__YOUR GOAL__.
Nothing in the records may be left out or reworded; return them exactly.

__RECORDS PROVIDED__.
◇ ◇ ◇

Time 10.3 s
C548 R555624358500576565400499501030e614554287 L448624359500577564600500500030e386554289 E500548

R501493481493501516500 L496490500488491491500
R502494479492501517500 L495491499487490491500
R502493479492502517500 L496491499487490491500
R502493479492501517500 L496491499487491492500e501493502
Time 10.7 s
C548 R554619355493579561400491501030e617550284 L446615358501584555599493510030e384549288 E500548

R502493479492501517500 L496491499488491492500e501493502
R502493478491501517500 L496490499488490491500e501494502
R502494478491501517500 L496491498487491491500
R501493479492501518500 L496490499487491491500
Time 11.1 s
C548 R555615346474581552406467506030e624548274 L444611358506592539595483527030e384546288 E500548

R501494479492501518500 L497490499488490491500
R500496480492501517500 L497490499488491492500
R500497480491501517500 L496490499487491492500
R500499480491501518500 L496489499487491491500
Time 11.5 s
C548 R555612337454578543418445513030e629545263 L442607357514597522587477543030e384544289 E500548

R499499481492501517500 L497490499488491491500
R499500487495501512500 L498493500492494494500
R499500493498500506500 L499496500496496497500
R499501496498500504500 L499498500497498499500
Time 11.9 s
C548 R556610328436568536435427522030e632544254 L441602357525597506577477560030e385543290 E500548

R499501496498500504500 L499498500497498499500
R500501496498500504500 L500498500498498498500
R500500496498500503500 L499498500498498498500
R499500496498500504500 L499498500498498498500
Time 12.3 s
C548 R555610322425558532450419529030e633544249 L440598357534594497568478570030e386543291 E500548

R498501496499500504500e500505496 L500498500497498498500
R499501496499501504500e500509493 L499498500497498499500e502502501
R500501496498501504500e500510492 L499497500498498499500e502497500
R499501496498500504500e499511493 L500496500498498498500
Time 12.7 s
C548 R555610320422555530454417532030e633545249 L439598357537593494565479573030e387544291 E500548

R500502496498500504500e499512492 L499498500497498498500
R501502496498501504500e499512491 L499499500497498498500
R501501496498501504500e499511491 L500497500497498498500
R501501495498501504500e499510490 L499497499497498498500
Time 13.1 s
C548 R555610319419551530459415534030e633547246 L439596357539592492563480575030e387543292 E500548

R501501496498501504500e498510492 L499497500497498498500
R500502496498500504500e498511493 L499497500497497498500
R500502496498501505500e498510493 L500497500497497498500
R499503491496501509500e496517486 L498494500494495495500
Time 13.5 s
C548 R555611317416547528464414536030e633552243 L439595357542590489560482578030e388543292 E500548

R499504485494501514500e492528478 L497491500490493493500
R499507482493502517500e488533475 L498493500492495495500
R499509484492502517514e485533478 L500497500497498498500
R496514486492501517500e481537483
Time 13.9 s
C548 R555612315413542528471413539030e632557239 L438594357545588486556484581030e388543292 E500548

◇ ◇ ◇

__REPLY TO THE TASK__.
Time 10.3 s
C548 R555624358500576565400499501030e614554287 L448624359500577564600500500030e386554289 E500548

R501493481493501516500 L496490500488491491500
R502494479492501517500 L495491499487490491500
R502493479492502517500 L496491499487490491500
R502493479492501517500 L496491499487491492500e501493502
Time 10.7 s
C548 R554619355493579561400491501030e617550284 L446615358501584555599493510030e384549288 E500548

R502493479492501517500 L496491499488491492500e501493502
R502493478491501517500 L496490499488490491500e501494502
R502494478491501517500 L496491498487491491500
R501493479492501518500 L496490499487491491500
Time 11.1 s
C548 R555615346474581552406467506030e624548274 L444611358506592539595483527030e384546288 E500548

R501494479492501518500 L497490499488490491500
R500496480492501517500 L497490499488491492500
R500497480491501517500 L496490499487491492500
R500499480491501518500 L496489499487491491500
Time 11.5 s
C548 R555612337454578543418445513030e629545263 L442607357514597522587477543030e384544289 E500548

R499499481492501517500 L497490499488491491500
R499500487495501512500 L498493500492494494500
R499500493498500506500 L499496500496496497500
R499501496498500504500 L499498500497498499500
Time 11.9 s
C548 R556610328436568536435427522030e632544254 L441602357525597506577477560030e385543290 E500548

R499501496498500504500 L499498500497498499500
R500501496498500504500 L500498500498498498500
R500500496498500503500 L499498500498498498500
R499500496498500504500 L499498500498498498500
Time 12.3 s
C548 R555610322425558532450419529030e633544249 L440598357534594497568478570030e386543291 E500548

R498501496499500504500e500505496 L500498500497498498500
R499501496499501504500e500509493 L499498500497498499500e502502501
R500501496498501504500e500510492 L499497500498498499500e502497500
R499501496498500504500e499511493 L500496500498498498500
Time 12.7 s
C548 R555610320422555530454417532030e633545249 L439598357537593494565479573030e387544291 E500548

R500502496498500504500e499512492 L499498500497498498500
R501502496498501504500e499512491 L499499500497498498500
R501501496498501504500e499511491 L500497500497498498500
R501501495498501504500e499510490 L499497499497498498500
Time 13.1 s
C548 R555610319419551530459415534030e633547246 L439596357539592492563480575030e387543292 E500548

R501501496498501504500e498510492 L499497500497498498500
R500502496498500504500e498511493 L499497500497497498500
R500502496498501505500e498510493 L500497500497497498500
R499503491496501509500e496517486 L498494500494495495500
Time 13.5 s
C548 R555611317416547528464414536030e633552243 L439595357542590489560482578030e388543292 E500548

R499504485494501514500e492528478 L497491500490493493500
R499507482493502517500e488533475 L498493500492495495500
R499509484492502517514e485533478 L500497500497498498500
R496514486492501517500e481537483
Time 13.9 s
C548 R555612315413542528471413539030e632557239 L438594357545588486556484581030e388543292 E500548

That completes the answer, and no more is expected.